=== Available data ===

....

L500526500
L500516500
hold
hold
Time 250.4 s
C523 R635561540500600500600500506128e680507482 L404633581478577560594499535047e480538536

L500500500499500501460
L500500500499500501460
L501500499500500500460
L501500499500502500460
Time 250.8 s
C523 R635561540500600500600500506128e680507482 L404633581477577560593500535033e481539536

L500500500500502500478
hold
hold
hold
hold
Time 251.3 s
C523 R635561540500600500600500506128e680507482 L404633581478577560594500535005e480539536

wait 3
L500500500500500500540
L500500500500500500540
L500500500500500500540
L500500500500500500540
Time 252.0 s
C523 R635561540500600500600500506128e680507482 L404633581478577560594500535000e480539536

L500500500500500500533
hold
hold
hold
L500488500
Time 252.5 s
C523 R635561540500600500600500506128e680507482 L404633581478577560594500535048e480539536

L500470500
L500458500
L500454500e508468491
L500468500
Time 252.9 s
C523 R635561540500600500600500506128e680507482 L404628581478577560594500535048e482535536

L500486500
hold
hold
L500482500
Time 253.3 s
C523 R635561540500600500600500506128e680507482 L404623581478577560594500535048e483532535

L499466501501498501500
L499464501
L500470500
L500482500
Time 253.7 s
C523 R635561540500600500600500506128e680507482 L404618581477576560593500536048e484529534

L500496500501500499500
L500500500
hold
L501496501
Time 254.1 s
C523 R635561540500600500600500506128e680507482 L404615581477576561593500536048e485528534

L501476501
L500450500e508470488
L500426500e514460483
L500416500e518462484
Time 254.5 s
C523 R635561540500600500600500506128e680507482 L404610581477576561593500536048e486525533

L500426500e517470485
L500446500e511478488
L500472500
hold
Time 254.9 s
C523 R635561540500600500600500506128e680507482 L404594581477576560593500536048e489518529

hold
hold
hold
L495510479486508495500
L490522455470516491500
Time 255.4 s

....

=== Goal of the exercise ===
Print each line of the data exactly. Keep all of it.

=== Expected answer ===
L500526500
L500516500
hold
hold
Time 250.4 s
C523 R635561540500600500600500506128e680507482 L404633581478577560594499535047e480538536

L500500500499500501460
L500500500499500501460
L501500499500500500460
L501500499500502500460
Time 250.8 s
C523 R635561540500600500600500506128e680507482 L404633581477577560593500535033e481539536

L500500500500502500478
hold
hold
hold
hold
Time 251.3 s
C523 R635561540500600500600500506128e680507482 L404633581478577560594500535005e480539536

wait 3
L500500500500500500540
L500500500500500500540
L500500500500500500540
L500500500500500500540
Time 252.0 s
C523 R635561540500600500600500506128e680507482 L404633581478577560594500535000e480539536

L500500500500500500533
hold
hold
hold
L500488500
Time 252.5 s
C523 R635561540500600500600500506128e680507482 L404633581478577560594500535048e480539536

L500470500
L500458500
L500454500e508468491
L500468500
Time 252.9 s
C523 R635561540500600500600500506128e680507482 L404628581478577560594500535048e482535536

L500486500
hold
hold
L500482500
Time 253.3 s
C523 R635561540500600500600500506128e680507482 L404623581478577560594500535048e483532535

L499466501501498501500
L499464501
L500470500
L500482500
Time 253.7 s
C523 R635561540500600500600500506128e680507482 L404618581477576560593500536048e484529534

L500496500501500499500
L500500500
hold
L501496501
Time 254.1 s
C523 R635561540500600500600500506128e680507482 L404615581477576561593500536048e485528534

L501476501
L500450500e508470488
L500426500e514460483
L500416500e518462484
Time 254.5 s
C523 R635561540500600500600500506128e680507482 L404610581477576561593500536048e486525533

L500426500e517470485
L500446500e511478488
L500472500
hold
Time 254.9 s
C523 R635561540500600500600500506128e680507482 L404594581477576560593500536048e489518529

hold
hold
hold
L495510479486508495500
L490522455470516491500
Time 255.4 s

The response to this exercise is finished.